L’exploration des tunnels révèlent la présence d’une créature prisonnière de la glace, au plus profond de la grotte : la fameuse larve stellaire dont parlait le vieux fou de Kurulun. Elle se débat frénétiquement, poussant des rugissements terribles qui résonnent dans l’ensemble du complexe naturel. Heureusement, nos protagonistes n’ont pas à s’entretenir avec elle pour trouver ce qu’ils cherchent, car l’Urne de Jade se situe au-dessus de leur tête, préservée dans la glace depuis des siècles. Une petite heure de piolet suffit pour la libérer. Après une délibération stérile sur l’avenir de l’urne - pourquoi ne pas la détruire directement et empêcher définitivement Sayk Fong Lee d’en profiter ? - Fernand et Jacques souhaitent confronter la monstruosité du fond de la caverne, dans l’espoir que sa présence révèle un portail des Ombres, ou une quelconque magie capable de les aider. La salle dans laquelle le monstre est enfermé prend la forme d’une longue pente gelée vers laquelle des sacrifices humains glissaient lentement.
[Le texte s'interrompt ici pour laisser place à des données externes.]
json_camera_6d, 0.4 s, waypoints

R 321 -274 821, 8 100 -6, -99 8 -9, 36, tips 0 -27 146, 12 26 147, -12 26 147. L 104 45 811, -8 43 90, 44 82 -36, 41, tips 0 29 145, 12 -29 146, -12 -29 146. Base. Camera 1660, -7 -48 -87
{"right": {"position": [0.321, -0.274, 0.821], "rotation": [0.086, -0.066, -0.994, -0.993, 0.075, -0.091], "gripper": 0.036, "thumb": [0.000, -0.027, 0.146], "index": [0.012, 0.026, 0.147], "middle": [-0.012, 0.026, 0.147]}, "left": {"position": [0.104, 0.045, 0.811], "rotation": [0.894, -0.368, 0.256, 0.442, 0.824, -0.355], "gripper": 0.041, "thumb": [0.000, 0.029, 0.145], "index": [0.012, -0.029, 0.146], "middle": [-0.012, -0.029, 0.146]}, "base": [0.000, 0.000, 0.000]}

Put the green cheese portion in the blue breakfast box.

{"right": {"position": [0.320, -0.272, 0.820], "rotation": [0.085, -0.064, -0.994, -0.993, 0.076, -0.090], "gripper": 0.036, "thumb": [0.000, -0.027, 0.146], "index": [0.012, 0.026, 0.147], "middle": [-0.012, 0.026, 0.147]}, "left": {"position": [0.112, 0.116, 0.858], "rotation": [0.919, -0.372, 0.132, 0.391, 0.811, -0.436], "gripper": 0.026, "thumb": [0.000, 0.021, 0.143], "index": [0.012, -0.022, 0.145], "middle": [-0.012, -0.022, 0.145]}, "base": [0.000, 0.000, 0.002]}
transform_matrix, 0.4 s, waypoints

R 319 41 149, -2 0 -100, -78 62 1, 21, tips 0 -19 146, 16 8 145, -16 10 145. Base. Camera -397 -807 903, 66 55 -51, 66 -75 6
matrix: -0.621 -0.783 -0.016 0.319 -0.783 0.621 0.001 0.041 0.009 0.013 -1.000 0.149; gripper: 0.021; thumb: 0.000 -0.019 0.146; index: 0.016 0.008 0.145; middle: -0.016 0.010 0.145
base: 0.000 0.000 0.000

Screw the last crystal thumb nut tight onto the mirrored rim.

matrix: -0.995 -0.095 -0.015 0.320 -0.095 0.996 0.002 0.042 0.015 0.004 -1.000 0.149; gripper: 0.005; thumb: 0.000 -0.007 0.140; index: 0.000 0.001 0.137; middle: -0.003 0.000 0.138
Au fond, une abomination indescriptible se déchaîne d’autant plus fort qu’elle sent sa pitance à portée de tentacule. Sorte d’amas de tentacules difformes et tuméfiées, la “larve stellaire” tente d’attraper un Jacques légèrement pris au dépourvu. Il aperçoit une petite anfractuosité dans la roche, dans laquelle certaines victimes malheureuses ont réussi à se réfugier jusqu’à mourir de froid. C’est à cet instant que Fernand, pourtant fermement attaché, perd complètement prise et laisse Jacques dévaler le funeste escarpement. Le psychologue se débat de toutes ses forces, évitant de peu la seule tentacule libre de la larve qui cherchait à l’emporter. Il finit par remonter grâce à une corde tendue par son maladroit camarade, et les deux compères quittent les lieux aussi vite qu’ils y sont entrés.

Le groupe dispose vraisemblablement d’une petite journée d’avance sur le convoi de Sayk Fong Lee. Retourner au village d’Oikan Joira semble risqué, puisque leurs ennemis y sont peut-être déjà. Tout semble indiquer que nos intrépides aventuriers vont devoir trouver un autre chemin pour rentrer.